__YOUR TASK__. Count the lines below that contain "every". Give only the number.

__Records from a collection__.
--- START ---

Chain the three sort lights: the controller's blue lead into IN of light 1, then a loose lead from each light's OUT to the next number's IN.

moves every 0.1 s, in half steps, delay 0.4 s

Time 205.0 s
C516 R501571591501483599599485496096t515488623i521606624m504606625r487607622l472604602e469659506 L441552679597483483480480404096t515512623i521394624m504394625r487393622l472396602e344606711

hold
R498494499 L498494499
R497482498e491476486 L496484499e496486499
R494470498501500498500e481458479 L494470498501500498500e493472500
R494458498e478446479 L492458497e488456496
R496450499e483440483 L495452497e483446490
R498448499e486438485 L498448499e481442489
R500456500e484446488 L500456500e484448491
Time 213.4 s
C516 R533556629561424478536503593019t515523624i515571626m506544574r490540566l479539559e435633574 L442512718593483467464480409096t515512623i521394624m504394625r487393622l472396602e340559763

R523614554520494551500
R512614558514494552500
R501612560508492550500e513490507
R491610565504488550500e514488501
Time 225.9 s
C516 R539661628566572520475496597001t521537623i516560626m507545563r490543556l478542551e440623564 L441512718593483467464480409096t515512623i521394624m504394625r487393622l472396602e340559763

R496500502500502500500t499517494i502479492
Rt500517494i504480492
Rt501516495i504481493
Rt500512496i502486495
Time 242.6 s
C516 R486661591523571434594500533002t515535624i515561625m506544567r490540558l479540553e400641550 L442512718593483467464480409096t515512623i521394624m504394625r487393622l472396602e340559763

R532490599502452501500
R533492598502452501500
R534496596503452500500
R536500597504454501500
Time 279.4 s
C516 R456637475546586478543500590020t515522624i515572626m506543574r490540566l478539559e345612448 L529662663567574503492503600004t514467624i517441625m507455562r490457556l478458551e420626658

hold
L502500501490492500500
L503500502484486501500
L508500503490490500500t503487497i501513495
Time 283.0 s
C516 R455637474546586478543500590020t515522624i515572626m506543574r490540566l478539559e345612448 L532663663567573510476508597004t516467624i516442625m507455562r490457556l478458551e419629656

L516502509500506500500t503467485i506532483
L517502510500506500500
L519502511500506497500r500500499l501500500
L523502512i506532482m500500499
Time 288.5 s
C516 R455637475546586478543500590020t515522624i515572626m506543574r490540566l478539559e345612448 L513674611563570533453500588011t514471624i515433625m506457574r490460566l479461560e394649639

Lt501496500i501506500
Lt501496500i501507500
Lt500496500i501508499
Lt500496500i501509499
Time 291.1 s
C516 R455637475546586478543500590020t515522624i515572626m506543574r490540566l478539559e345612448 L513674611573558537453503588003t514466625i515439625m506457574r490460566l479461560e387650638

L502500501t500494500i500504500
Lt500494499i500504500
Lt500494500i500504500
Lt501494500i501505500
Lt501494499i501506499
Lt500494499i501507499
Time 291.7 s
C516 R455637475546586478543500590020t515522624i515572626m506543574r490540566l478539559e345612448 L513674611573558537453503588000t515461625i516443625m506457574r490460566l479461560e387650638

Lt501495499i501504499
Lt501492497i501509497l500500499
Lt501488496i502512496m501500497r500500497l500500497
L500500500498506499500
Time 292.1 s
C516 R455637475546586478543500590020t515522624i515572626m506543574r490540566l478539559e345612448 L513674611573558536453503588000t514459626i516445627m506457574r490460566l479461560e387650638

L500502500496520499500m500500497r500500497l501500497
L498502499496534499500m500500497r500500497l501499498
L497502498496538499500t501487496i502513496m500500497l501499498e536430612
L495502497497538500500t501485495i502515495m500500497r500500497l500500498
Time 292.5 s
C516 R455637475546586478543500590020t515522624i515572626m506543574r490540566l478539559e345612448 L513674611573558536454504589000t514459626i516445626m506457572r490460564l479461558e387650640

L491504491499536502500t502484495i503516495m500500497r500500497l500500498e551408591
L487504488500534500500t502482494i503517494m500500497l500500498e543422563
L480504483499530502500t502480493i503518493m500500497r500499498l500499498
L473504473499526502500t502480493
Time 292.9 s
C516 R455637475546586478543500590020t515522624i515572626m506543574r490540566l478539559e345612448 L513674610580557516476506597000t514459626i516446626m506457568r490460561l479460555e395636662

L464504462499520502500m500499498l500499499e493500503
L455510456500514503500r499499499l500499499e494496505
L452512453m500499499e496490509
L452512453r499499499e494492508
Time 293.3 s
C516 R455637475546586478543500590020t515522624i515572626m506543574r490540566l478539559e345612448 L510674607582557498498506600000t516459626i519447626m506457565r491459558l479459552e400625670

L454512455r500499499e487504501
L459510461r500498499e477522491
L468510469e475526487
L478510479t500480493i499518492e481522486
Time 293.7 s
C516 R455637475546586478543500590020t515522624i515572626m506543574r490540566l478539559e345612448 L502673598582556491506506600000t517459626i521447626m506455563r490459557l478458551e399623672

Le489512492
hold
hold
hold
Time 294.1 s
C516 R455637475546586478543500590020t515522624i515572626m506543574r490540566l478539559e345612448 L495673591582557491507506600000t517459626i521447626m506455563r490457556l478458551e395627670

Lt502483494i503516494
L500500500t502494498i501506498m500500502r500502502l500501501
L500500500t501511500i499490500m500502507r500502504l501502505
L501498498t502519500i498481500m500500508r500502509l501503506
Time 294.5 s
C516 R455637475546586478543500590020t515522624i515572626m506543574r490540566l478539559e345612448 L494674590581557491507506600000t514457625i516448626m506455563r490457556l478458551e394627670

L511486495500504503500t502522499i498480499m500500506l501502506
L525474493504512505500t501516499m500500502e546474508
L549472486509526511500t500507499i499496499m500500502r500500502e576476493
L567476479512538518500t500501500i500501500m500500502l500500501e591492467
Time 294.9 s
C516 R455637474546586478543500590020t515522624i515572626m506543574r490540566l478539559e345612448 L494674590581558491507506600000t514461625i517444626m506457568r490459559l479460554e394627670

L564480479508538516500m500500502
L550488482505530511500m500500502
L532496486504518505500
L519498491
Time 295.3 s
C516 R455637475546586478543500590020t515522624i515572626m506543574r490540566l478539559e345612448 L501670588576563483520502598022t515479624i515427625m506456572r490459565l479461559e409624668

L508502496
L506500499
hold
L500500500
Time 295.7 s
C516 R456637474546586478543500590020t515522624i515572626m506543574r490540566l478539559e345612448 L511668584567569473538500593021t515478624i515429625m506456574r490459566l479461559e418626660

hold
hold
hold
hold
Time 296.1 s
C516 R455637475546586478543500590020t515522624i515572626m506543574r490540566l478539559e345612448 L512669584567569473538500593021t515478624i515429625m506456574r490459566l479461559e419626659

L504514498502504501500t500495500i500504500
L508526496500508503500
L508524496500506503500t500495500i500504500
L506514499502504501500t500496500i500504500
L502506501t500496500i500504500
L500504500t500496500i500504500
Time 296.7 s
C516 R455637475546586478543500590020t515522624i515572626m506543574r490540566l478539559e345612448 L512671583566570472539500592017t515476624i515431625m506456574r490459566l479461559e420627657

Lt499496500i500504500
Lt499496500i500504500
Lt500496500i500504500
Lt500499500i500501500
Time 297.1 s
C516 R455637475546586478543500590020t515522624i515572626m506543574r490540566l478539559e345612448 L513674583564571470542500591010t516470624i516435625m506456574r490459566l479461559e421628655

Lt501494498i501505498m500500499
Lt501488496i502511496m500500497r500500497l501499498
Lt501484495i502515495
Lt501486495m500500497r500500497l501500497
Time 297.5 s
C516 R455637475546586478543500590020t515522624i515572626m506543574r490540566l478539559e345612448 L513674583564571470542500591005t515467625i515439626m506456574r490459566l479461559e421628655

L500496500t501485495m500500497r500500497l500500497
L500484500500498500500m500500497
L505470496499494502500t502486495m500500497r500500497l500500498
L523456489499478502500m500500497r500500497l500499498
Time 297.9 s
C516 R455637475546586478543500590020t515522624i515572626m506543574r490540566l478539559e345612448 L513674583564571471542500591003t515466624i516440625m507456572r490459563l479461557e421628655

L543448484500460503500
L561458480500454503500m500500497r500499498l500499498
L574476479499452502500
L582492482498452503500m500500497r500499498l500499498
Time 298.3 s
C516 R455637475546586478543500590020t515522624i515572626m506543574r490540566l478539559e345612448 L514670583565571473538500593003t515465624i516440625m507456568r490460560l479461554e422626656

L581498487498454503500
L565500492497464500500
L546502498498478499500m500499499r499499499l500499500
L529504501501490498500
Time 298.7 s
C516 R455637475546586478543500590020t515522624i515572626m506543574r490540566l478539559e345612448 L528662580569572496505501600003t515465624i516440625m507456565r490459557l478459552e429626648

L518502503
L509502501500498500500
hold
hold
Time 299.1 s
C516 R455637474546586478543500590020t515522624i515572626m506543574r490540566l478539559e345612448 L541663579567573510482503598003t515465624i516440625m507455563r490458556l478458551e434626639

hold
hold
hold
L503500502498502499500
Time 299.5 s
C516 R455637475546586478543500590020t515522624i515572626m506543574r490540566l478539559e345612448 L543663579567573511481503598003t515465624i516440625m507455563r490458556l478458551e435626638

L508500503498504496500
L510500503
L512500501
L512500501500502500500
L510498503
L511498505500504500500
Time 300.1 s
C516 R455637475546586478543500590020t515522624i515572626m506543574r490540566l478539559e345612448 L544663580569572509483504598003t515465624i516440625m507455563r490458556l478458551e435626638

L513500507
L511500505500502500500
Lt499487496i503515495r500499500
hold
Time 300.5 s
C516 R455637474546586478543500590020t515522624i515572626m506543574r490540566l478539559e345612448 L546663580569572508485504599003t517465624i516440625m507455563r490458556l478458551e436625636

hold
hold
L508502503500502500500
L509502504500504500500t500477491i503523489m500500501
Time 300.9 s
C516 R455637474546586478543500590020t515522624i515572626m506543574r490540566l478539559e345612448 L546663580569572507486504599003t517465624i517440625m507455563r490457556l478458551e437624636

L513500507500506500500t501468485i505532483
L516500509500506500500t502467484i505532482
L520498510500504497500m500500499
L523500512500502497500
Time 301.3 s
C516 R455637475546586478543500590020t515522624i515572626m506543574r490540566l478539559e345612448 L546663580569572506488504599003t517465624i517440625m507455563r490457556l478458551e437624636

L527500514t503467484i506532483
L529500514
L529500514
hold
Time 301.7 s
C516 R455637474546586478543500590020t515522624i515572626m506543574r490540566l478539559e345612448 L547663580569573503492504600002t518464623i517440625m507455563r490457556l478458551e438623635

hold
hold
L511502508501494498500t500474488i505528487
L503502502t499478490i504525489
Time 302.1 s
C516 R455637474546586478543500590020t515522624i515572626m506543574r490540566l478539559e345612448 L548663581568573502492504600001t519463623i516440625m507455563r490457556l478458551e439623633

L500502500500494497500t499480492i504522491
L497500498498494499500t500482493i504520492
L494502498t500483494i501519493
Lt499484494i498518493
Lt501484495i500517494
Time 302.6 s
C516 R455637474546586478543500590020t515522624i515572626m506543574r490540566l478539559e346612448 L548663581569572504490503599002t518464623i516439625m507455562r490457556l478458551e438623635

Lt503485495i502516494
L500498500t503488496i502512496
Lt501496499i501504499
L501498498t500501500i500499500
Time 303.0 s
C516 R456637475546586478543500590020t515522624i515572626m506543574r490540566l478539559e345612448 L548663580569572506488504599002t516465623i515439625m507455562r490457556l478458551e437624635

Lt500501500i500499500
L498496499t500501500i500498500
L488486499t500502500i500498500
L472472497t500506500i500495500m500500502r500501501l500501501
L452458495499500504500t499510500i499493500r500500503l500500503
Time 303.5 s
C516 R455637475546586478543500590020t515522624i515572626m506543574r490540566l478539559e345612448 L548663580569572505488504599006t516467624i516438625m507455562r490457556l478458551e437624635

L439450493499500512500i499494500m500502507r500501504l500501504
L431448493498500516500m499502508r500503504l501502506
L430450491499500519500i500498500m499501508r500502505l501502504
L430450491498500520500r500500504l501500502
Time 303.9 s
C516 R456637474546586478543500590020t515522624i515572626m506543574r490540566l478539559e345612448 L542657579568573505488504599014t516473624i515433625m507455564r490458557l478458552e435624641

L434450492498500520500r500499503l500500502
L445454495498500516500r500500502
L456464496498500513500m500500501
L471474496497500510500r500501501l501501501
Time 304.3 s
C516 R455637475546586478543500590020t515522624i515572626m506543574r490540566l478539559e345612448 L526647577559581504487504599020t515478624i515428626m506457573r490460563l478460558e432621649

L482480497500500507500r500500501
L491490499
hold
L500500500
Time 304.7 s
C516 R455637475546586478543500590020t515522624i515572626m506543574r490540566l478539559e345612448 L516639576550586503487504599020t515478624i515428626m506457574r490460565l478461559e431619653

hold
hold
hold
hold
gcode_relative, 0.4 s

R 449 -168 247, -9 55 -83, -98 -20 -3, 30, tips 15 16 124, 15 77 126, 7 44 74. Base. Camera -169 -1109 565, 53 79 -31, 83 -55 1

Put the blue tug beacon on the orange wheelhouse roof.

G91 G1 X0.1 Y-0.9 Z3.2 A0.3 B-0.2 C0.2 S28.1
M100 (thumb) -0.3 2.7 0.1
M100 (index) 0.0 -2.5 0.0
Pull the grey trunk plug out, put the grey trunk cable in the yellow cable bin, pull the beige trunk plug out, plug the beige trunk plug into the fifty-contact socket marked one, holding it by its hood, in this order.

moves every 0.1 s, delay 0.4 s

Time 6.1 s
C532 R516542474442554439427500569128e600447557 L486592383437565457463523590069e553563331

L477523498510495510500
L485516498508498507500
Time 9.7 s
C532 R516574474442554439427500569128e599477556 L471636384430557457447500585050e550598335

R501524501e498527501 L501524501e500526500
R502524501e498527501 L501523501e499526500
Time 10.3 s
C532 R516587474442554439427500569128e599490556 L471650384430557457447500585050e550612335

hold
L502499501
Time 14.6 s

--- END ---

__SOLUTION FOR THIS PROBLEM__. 2